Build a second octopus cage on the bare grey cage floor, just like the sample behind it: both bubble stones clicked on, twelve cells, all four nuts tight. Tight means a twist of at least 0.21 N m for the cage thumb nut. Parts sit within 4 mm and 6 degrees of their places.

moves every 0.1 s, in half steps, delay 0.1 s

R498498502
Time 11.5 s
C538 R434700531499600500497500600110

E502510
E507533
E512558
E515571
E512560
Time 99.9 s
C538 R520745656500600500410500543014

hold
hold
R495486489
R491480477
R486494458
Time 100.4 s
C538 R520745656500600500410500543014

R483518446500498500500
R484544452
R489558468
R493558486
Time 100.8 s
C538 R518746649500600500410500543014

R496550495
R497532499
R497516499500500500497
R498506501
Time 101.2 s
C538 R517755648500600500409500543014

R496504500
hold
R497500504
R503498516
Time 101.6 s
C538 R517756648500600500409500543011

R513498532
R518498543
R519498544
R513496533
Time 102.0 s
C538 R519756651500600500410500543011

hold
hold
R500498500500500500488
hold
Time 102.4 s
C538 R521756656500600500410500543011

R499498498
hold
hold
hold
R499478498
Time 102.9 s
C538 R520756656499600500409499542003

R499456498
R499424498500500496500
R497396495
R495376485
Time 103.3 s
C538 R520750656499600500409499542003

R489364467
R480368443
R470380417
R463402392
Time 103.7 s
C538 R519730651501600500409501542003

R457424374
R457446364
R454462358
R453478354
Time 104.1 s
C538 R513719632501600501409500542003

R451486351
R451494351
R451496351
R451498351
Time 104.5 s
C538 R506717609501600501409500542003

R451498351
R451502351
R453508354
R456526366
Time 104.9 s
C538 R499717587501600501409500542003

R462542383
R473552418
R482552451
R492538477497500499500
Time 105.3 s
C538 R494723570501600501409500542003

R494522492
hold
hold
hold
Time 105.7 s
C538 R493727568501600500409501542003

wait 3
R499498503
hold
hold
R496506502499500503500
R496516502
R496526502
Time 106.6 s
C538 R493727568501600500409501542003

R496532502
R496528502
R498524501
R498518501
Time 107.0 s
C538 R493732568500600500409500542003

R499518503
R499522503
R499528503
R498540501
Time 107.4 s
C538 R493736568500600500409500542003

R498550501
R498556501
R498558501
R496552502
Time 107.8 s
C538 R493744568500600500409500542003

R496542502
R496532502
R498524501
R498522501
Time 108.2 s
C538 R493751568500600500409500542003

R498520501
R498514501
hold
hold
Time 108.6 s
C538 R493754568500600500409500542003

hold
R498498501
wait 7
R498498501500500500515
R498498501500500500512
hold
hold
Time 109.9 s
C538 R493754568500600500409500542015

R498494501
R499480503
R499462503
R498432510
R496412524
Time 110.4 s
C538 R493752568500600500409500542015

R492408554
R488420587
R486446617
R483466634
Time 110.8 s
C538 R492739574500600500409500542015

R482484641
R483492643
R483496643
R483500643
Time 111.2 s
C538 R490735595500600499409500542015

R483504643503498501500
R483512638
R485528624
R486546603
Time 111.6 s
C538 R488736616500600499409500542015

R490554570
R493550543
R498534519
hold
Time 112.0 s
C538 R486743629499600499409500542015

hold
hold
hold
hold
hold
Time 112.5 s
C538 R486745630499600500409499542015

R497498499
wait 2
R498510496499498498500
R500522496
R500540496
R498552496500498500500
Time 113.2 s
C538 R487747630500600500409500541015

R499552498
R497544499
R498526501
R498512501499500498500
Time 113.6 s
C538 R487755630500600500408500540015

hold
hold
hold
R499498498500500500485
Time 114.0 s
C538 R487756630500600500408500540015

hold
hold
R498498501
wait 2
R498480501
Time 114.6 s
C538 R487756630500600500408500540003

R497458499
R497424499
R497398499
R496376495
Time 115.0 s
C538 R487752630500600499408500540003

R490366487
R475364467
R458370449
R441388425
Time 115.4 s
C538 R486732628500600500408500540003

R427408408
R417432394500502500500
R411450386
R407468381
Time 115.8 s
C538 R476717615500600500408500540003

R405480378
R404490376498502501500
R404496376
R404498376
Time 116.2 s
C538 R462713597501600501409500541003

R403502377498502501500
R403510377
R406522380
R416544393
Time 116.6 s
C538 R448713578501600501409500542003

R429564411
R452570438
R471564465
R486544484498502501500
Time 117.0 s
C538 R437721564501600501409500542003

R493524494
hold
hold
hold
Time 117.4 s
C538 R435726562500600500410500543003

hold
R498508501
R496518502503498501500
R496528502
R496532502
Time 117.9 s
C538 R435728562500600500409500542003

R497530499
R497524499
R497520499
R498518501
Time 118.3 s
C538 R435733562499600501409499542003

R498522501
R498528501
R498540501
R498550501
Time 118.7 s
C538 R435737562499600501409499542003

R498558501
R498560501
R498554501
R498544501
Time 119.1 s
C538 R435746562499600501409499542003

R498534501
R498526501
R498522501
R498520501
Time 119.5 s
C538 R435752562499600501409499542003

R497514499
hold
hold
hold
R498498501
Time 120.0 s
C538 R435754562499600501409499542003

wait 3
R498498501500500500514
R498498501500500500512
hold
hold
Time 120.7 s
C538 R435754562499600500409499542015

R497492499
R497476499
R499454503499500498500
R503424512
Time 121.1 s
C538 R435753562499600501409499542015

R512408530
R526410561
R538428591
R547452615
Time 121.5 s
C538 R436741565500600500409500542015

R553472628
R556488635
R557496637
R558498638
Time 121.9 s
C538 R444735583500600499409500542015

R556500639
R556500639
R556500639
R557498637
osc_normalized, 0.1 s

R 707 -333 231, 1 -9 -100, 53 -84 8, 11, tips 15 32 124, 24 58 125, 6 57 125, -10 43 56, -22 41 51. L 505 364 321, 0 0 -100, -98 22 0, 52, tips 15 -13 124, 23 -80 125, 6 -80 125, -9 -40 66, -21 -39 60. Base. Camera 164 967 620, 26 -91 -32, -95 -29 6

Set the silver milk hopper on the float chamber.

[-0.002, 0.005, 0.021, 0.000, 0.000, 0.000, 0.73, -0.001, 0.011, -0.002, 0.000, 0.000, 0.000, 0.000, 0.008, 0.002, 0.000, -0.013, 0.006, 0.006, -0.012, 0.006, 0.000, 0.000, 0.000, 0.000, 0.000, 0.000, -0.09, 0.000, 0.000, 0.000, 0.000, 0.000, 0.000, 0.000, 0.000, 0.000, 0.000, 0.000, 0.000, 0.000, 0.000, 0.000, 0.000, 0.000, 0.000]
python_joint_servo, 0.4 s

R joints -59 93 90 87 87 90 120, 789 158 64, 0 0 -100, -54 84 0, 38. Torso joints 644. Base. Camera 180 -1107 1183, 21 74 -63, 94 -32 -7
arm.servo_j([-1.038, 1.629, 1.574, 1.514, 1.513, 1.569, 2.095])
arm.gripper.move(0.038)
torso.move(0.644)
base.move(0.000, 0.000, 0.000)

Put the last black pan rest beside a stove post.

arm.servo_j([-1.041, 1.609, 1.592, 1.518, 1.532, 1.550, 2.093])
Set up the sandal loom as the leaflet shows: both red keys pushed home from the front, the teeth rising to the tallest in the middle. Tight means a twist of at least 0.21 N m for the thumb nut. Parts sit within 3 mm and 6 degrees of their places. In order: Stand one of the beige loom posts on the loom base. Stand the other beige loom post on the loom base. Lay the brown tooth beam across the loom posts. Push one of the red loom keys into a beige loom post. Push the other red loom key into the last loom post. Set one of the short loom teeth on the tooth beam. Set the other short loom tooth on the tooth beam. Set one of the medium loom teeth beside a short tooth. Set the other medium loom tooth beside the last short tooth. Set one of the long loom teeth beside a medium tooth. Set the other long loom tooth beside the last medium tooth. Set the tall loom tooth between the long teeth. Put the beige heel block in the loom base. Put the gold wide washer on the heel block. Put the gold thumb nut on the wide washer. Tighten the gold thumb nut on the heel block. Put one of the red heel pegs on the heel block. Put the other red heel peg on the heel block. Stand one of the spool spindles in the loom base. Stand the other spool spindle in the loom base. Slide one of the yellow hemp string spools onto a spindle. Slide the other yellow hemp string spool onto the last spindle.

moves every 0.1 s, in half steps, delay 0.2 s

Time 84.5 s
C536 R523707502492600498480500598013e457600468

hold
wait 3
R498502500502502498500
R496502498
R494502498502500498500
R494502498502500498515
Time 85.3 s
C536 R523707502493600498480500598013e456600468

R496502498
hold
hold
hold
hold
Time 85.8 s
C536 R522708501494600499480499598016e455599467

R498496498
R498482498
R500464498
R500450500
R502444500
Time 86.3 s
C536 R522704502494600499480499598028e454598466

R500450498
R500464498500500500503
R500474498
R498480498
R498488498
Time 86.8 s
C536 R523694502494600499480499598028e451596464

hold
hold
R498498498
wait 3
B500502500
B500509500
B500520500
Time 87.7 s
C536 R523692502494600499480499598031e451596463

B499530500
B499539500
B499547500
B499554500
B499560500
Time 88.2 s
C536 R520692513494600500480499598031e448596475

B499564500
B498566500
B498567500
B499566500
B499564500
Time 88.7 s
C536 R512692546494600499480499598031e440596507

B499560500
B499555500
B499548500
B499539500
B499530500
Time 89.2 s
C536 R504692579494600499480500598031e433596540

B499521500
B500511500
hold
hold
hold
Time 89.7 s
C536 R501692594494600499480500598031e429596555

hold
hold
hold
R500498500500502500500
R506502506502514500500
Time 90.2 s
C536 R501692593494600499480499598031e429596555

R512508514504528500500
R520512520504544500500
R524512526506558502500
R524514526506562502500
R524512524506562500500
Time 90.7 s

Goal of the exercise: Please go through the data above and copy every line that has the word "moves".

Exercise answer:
moves every 0.1 s, in half steps, delay 0.1 s
moves every 0.1 s, in half steps, delay 0.2 s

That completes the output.